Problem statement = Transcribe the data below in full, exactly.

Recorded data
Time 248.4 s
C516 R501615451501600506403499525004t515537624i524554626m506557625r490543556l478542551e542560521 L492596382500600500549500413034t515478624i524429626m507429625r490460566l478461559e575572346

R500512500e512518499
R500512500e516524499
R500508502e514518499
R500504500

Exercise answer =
Time 248.4 s
C516 R501615451501600506403499525004t515537624i524554626m506557625r490543556l478542551e542560521 L492596382500600500549500413034t515478624i524429626m507429625r490460566l478461559e575572346

R500512500e512518499
R500512500e516524499
R500508502e514518499
R500504500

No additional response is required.